Friday, August 17, 2012

1208.3448 (Takeshi Kondo et al.)

Collapse of the Fermi surface and fingerprints of order in the pseudogap
state of cuprate superconductors
   [PDF]

Takeshi Kondo, Ari Palczewski, Yoichiro Hamaya, K. Ogawa, Tsunehiro Takeuchi, J. S. Wen, G. Z. J. Xu, Genda Gu, Adam Kaminski
The Fermi surface in the state of cuprates is highly unusual because it appears to consist of disconnected segments called arcs. Their very existence challenges the traditional concept of a Fermi surface as closed contours of gapless excitations in momentum space. The length of the arcs in the pseudogap state was thought to linearly increase with temperature, pointing to the existence of a nodal liquid state below T*. These results were interpreted as an interplay of a d-wave pairing gap and strong scattering. Understanding the properties of the arcs is a pre-requisite to understanding the origin of the pseudogap and the physics of the cuprates. Here we use a novel approach to detect the energy gaps based on the temperature dependence of the density of states.
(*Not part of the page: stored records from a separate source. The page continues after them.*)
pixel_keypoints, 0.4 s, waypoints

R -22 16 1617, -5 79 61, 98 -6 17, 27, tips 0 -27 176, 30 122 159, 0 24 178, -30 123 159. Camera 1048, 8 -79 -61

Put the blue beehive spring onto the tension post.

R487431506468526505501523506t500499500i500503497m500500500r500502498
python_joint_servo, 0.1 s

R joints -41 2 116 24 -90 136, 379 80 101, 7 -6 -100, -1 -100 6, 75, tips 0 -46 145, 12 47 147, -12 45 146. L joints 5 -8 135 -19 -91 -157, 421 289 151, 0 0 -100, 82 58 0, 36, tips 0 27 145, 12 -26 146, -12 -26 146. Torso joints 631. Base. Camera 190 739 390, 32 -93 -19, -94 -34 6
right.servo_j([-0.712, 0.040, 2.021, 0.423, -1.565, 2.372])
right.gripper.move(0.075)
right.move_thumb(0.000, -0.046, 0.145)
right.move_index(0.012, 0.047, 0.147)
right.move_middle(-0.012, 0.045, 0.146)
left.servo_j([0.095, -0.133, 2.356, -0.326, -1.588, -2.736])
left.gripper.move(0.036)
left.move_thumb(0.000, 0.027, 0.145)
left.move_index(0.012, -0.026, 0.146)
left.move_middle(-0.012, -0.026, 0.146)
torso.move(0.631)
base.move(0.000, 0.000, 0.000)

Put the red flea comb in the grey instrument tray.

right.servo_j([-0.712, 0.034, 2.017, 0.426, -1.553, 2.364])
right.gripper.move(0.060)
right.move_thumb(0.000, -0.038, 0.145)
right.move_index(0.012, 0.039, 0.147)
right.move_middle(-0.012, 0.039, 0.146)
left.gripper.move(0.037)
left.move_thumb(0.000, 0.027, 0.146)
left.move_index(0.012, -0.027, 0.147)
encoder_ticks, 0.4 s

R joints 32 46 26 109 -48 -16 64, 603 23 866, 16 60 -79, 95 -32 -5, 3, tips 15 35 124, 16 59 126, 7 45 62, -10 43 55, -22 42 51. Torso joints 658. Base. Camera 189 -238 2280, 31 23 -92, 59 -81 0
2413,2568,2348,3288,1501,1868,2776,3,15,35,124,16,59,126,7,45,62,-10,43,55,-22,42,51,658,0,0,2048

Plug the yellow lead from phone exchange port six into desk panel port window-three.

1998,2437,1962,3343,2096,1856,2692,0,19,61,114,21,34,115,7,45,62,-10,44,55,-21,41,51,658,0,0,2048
With a significantly improved sensitivity, we demonstrate that the arcs form rapidly at T* and their length remains surprisingly constant over an extended temperature range between T* and Tarc, consistent with the presence of an ordered state below T*. These arcs span fixed points in the momentum space defining a set of wave vectors, which are the fingerprints of the ordered state that causes the pseudogap.